你們要是覺得有本事,可以直接與紀帆談啊。
「紀同志,你要特別小心那個謝軒,滿肚子的陰謀詭計,防不勝防。」
紀帆要出發的時候,竹鎮的同志特別提醒他。
紀帆應道:「放心,我會注意的。」
他相信,只要自己堅決原則,不管敵人有什麼陰謀,都無濟於事。
「另外,我們有一位叫霍東楠的同志,請務必救出來。」
「霍東楠,我記住了。」
紀帆去南京,其實還有更重要的事情要談判。日軍不是要讓新四軍不向他們進攻嗎?新四軍當然不會答應,但新四軍也有自己的要求,日軍戰敗後,能否把南京、申浦這些大城市,第一時間移交給新四軍呢?

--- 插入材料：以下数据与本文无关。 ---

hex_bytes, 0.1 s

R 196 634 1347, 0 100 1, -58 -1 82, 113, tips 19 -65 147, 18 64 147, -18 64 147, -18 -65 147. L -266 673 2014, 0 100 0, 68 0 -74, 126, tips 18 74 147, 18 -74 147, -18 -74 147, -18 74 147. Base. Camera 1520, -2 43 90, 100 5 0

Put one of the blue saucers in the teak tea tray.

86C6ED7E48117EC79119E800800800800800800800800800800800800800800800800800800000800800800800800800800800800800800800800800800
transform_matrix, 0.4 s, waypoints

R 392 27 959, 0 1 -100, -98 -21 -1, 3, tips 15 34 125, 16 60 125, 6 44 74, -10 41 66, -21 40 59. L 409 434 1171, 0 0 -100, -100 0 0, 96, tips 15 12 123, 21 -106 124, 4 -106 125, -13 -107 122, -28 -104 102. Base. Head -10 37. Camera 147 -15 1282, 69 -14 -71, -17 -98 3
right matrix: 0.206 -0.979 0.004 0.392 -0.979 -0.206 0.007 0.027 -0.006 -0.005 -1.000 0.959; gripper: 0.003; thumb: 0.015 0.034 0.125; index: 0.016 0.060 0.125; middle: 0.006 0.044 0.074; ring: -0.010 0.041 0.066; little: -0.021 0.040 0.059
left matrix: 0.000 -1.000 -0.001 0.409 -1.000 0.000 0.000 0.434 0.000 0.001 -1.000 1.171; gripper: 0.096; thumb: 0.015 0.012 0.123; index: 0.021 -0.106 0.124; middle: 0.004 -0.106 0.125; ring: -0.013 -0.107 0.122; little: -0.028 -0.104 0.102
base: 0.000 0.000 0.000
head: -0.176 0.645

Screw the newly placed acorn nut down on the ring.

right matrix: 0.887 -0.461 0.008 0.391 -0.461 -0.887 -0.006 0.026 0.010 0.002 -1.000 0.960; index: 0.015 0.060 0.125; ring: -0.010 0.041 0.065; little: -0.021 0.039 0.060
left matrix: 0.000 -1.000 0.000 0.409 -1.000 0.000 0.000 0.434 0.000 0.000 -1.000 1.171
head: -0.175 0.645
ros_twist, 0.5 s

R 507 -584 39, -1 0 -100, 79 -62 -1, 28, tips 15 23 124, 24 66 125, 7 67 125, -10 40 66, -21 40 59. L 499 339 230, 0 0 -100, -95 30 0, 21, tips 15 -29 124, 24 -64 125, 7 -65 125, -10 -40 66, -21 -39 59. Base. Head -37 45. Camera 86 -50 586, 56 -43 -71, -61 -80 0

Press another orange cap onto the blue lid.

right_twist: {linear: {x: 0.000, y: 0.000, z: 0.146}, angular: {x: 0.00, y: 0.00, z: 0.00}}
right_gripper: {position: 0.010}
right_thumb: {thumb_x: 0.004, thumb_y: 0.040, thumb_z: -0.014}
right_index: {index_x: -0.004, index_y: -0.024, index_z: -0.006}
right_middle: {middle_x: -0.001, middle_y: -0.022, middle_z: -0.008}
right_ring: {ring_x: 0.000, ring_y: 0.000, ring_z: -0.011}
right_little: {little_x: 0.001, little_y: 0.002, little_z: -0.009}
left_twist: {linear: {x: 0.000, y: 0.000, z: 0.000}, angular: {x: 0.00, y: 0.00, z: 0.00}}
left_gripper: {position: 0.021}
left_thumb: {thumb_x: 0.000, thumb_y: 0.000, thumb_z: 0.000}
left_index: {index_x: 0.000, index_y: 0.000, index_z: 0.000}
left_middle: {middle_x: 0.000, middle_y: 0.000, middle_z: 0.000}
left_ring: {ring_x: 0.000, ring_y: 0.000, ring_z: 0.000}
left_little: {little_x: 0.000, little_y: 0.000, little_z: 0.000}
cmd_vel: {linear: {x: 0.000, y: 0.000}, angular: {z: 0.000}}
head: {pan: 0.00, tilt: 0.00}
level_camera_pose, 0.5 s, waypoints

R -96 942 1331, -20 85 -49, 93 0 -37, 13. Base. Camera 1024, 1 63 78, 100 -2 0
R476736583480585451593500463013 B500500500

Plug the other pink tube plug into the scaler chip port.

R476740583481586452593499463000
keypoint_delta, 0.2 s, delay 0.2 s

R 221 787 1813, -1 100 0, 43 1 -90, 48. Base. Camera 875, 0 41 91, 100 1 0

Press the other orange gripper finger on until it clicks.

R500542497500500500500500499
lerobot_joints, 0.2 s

謝軒這次只負責聯絡與保衛,與松田順利回到南京後,他的任務就算完成了。
然而,晚上,松田卻到中央飯店來拜訪他。
同行的,還有一個日軍少將,正是中國派遣軍總司令部的高級參謀長瀨。
「謝先生, 我是長瀨,初次見面,請多多關照。」
長瀨也跟其他日本人那樣的虛偽,見到謝軒後,一個標準的九十度鞠躬。
謝軒馬上還了個禮,還很謙遜地說道:「長瀨將軍好,很榮幸能見到您。」
長瀨誠懇地問道:「新四軍拒絕了我們的提議,可他們又願意派代表來南京,這是有誠意,還是故意戲弄我們呢?」
松田回到中國派遣軍總司令部後,並沒有因為與新四軍沒談好而慚愧,反而沾沾自喜,認為把新四軍代表帶回南京,說明雙方的關係就近了一大步。

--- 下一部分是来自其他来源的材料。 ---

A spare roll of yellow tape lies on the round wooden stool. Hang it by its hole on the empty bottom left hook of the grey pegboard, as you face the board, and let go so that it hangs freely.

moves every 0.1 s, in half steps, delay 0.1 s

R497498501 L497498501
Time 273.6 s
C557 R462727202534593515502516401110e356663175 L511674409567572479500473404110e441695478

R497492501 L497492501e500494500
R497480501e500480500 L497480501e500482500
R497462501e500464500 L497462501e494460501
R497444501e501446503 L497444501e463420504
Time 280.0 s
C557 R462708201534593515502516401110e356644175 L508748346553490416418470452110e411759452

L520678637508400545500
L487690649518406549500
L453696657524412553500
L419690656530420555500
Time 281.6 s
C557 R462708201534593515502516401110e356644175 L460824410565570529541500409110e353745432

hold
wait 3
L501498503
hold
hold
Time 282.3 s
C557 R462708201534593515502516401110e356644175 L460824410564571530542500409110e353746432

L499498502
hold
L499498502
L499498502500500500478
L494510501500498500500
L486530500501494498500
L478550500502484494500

並且松田堅持認為,只要新四軍接受了皇軍的「心意」,他們就會適當接受皇軍的建議。
與新四軍談判,不能看他們表面說了什麼,而要看他們具體做了什麼。
共產黨一貫宣傳抗日,讓他們停止向皇軍進攻,是不可能的。但要讓他們降低進攻的強度和頻率,還是有可能的。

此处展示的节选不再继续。